Police said at the time that Campos Rodas cocked the gun as he approached the truck then fired several shots as Zambrano attempted to get away.
“The fact (Zambrano) was shot — I’m sorry about that, but you shouldn’t have tried to run him over,” Cardoza said.
At Campos Rodas’ preliminary hearing, Deputy District Attorney Margaret Roe threw cold water on the self-defense theory.
“This is not a case of self-defense. (Campos Rodas) knew what he was going to do. He had five minutes to plan and to figure out what he was going to do when he saw the stolen truck,” Roe said.

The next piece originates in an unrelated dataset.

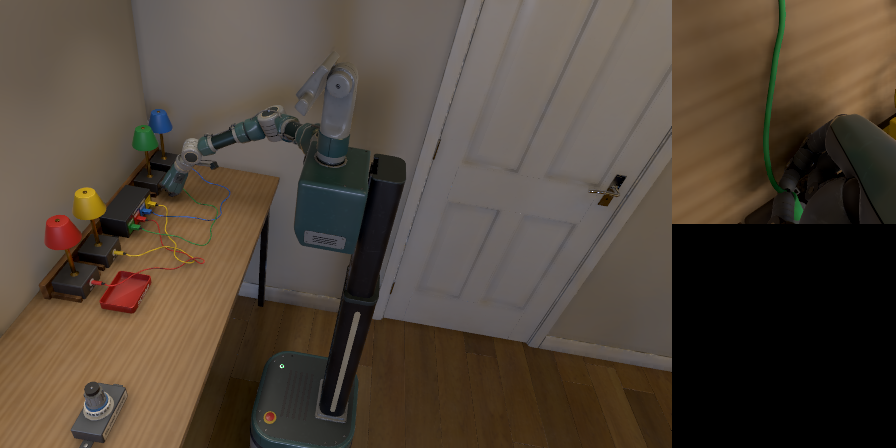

Judge Mark McCannon upheld the murder case, stating he wanted to let a jury decide. But he dismissed an accessory charge against Campos Rodas’ father, 54-year-old Mario Campos Caceres, who’d been accused of lying to police to protect his son. McCannon said there wasn’t enough evidence “to indicate that he did anything other than accompany his son to the scene.”
Campos Rodas’ brother-in-law, Walter Sazo-Gomez, testified at the preliminary hearing that someone in their group told Zambrano to “just leave the truck.” He said he heard shooting but claimed not to have seen who fired. Surveillance footage from a nearby buffet restaurant captured the shooting, and was later seized by police, according to court records.
A week after the preliminary hearing, another judge granted Campos Rodas a release from jail on an ankle monitor. An August court filing from his final check-in before he was discharged from the eletronic monitor program says he “communicated well with program staff, was compliant with program requirements and was current in payment of program supervision fees.”
Cardoza said he was confident Campos Rodas would have been acquitted at trial.
“What are people in Oakland supposed to do? OPD didn’t respond, couldn’t respond, so people in Oakland are getting fed up,” Cardoza said, later adding that his client had a gun, “because he was afraid of how this thief might react.”